Jane Wenham-Jones, best-selling author and columnist, would love to share how you can have wine and chocolate - and still be slim. Jane is available for interview 12-15 May, and 26-30 May.
This useful, amusing guide to becoming and staying trim (whilst still enjoying life) started out as advice for avoiding Writer's Bottom, a common occupational hazard associated with spending long hours in front of a computer. The tips were intended to be light-hearted, but Jane soon realised just how seriously she takes them.
Her first tip is 'eat chocolate' - not a traditional dieting strategy. Jane eats chocolate every day. She's also partial to crisps. It's important to her that she eats food that she enjoys, so she makes sure that she manages the Flab Fighting process in a way that allows her to eat the food she likes. Realising that everyone has different and varying motivations (depending on what kind of day we've had), Jane has put together a range of tips for people to choose from, dip into, to fit into our ever-changing life styles. In 100 Way To Fight the Flab (and still have wine and chocolate), she offers her top 100 tips on slimming down - without sacrifice.
‘The irrepressible Wenham-Jones has a sense of humour as well as a complete lack of inhibition...' Daily Mail
Jane Wenham-Jones is the author of four acclaimed novels - Raising the Roof, Perfect Alibis, One Glass Is Never Enough and Prime Time, and two popular writing guides, Wannabe a Writer? and Wannabe a Writer We've Heard Of?
As a freelance journalist, she writes for women's magazines and the national press, has regular humorous columns in her local paper and Woman's Weekly Fiction Special and is the agony aunt for Writing Magazine. She has presented on BBC radio and TV, chaired panels at book festivals and been ‘in conversation with' dozens of authors and personalities including Julian Clary, Richard Madeley, Jenny Éclair, Helen Lederer, Amanda Ross, Victoria Hislop, Bel Mooney, Irma Kurtz, Lucy Mangan, Judy Finnigan, Tim Bentinck, Fern Britton, Penny Vincenzi and Kate Mosse. She lives in Broadstairs, Kent.
100 Ways to Fight the Flab ... and still have wine and chocolate by Jane Wenham-Jones is published in paperback 15th May by Accent Press, £7.99.
Quirky but useful, fun and factual, Jane's tips are a mixture of everyday science and common sense strategies, designed to fit in with your busy life. With advice on ‘party weeks', dressing to hide the pounds, and how to lose weight fast when a big date looms, Jane offers tactics that work where most diets fail. From eating a chilli a day to speed up your metabolism, to doing quick exercise with rapid results, these tried-and-tested methods will have you looking and feeling leaner and fitter - and still allow for a daily fix of wine and chocolate.
Jane, a 49 year-old mother and step-mum says: ‘This isn't a diet book but a series of strategies you can employ in order to lose or control your weight. I'm not stick thin but I'm not morbidly obese either. Yet I do drink wine and eat chocolate and crisps daily. By following these strategies I manage to maintain my weight at a healthy 9 stone.'
‘My tips will appeal to women of all ages and busy mums. It's all about fitting tips into your busy lifestyle. It's for those people who can't stick to traditional diets and want to enjoy their food.'
Jane's top tips
• Have eggs for breakfast. Studies have shown that if you eat eggs for breakfast you will consume, on average, 400 calories less during the rest of the day than if you have a carbohydrate-only based start to the morning.
• Eat a chilli a day. Chillies raise the metabolism and the fierier they are, the greater the effect. Experts estimate that one can expect a 15% increase in calories burned for about two hours after eating a hot chilli sauce.

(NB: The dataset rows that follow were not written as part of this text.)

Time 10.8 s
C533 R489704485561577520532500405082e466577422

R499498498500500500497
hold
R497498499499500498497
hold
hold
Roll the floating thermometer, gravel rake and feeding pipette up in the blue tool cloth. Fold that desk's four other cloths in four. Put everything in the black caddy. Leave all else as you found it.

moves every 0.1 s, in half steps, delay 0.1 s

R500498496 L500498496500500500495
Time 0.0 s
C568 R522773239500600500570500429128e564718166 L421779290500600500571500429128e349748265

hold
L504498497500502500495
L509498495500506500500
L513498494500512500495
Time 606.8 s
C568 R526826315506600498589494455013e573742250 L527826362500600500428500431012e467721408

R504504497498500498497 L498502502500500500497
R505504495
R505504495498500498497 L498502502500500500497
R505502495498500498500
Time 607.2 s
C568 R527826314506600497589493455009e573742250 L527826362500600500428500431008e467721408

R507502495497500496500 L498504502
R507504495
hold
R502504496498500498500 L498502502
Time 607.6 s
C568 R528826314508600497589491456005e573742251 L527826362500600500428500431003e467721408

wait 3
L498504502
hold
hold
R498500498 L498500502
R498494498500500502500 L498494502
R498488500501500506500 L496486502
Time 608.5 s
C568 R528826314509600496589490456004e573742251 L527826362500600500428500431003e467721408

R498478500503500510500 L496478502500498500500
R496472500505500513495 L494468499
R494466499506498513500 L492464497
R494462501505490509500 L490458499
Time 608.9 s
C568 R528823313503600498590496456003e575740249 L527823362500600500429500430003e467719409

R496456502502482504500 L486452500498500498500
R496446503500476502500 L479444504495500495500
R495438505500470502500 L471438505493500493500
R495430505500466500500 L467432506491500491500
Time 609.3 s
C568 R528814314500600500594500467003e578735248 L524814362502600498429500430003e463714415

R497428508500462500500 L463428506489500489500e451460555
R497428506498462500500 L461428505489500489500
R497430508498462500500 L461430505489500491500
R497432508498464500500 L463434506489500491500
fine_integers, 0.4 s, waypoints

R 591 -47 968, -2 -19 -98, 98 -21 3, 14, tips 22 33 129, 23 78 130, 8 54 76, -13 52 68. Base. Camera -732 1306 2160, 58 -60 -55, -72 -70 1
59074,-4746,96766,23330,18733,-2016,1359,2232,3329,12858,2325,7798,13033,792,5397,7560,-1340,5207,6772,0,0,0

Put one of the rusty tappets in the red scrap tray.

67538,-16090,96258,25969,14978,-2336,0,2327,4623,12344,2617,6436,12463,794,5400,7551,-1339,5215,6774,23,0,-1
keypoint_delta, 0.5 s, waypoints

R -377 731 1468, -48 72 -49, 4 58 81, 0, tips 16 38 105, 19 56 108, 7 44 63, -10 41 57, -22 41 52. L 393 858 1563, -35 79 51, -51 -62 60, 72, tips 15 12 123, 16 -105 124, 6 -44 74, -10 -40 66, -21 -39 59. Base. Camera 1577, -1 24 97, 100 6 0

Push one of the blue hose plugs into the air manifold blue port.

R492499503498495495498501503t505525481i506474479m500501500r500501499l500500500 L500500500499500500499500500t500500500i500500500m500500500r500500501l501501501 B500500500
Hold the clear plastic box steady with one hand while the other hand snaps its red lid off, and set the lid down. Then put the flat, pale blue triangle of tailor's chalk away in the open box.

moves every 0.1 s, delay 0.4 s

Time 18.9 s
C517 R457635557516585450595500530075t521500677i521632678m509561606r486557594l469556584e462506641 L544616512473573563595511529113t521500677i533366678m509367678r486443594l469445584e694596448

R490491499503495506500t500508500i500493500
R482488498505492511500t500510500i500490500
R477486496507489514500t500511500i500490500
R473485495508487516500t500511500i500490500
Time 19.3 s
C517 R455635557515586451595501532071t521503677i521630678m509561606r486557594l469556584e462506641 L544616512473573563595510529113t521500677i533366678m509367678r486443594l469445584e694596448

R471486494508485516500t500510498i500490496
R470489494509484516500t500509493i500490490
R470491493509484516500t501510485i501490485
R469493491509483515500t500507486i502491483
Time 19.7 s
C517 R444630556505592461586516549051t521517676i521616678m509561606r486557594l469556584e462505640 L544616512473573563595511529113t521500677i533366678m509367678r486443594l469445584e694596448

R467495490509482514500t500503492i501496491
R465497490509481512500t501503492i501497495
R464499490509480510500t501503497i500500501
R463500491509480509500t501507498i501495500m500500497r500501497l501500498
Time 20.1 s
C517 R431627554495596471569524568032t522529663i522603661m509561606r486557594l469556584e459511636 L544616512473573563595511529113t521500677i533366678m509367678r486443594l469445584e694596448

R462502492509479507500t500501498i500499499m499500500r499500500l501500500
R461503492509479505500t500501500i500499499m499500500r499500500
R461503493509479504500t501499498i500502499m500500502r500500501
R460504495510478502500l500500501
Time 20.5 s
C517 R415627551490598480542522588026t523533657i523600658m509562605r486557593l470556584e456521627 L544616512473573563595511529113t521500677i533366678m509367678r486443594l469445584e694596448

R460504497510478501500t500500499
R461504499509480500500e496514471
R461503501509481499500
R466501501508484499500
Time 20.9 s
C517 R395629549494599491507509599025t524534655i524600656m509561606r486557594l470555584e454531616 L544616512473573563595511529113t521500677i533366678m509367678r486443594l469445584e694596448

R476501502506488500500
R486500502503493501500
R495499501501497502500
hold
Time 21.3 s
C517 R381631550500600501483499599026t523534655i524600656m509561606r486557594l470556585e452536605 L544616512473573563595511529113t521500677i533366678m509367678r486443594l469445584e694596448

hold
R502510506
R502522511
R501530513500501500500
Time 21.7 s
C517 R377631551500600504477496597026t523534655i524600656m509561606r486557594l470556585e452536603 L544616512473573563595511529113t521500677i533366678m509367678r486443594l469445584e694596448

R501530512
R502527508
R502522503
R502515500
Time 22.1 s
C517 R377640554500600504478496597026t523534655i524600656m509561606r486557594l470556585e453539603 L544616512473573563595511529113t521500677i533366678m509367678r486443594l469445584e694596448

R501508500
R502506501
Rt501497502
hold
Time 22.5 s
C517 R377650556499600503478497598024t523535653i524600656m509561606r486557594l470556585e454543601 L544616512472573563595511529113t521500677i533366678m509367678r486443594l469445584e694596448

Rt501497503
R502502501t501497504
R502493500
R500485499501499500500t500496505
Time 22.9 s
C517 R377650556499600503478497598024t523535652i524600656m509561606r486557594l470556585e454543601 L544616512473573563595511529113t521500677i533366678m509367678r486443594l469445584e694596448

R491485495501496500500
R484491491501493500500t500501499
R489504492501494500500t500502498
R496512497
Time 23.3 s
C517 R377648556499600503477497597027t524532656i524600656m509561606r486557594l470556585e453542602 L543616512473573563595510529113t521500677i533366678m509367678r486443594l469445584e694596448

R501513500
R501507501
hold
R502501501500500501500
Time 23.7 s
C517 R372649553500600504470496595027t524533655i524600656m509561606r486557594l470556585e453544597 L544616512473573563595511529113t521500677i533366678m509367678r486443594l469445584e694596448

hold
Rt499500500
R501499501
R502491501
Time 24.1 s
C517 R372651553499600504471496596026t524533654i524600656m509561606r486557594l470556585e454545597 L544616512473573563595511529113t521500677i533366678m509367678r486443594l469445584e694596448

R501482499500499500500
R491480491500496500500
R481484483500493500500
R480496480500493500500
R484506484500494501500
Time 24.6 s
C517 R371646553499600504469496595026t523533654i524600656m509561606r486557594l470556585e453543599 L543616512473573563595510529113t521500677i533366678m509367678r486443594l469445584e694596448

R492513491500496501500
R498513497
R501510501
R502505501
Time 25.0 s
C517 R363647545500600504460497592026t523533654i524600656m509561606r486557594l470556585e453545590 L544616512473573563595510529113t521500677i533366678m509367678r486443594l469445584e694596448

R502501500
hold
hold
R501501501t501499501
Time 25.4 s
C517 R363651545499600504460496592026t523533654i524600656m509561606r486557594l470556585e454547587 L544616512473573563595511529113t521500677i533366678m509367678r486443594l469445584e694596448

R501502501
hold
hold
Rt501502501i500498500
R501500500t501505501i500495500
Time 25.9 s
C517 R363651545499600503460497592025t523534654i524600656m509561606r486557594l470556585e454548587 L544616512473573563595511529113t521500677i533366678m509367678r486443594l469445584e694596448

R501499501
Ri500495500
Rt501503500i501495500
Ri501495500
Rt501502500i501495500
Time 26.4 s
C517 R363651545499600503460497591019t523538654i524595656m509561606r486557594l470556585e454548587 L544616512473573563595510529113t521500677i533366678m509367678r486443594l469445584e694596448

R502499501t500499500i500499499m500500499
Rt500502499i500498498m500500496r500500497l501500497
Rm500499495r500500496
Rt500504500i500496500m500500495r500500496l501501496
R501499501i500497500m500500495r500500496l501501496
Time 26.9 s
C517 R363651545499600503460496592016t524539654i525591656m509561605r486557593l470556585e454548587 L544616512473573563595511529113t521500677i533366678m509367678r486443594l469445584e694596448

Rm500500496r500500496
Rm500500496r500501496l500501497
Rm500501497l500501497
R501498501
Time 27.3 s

• Use dark chocolate to stave off hunger pains. Choose high quality at least 70% or preferably 85%. Chocolate contains stearic acid which slows digestion and also tryptophan, an essential amino acid that stimulates the production of serotonin - a natural anti-depressant - in the brain. This means that a few squares will not only take a significant edge off your appetite, and leave you feeling fuller for longer, but will cheer you up as well.
• Take a brisk walk before bed: A march round the block before you hit the sack will boost your metabolism no end and help burn off whatever you've been stuffing in front of Newsnight.
• Wear bigger knickers: Or whatever underwear it takes to hold it all in but make sure it's the type that are tight and well-cut, not the all-in-one body shapers that squash all the blubber under your armpits or down your thighs.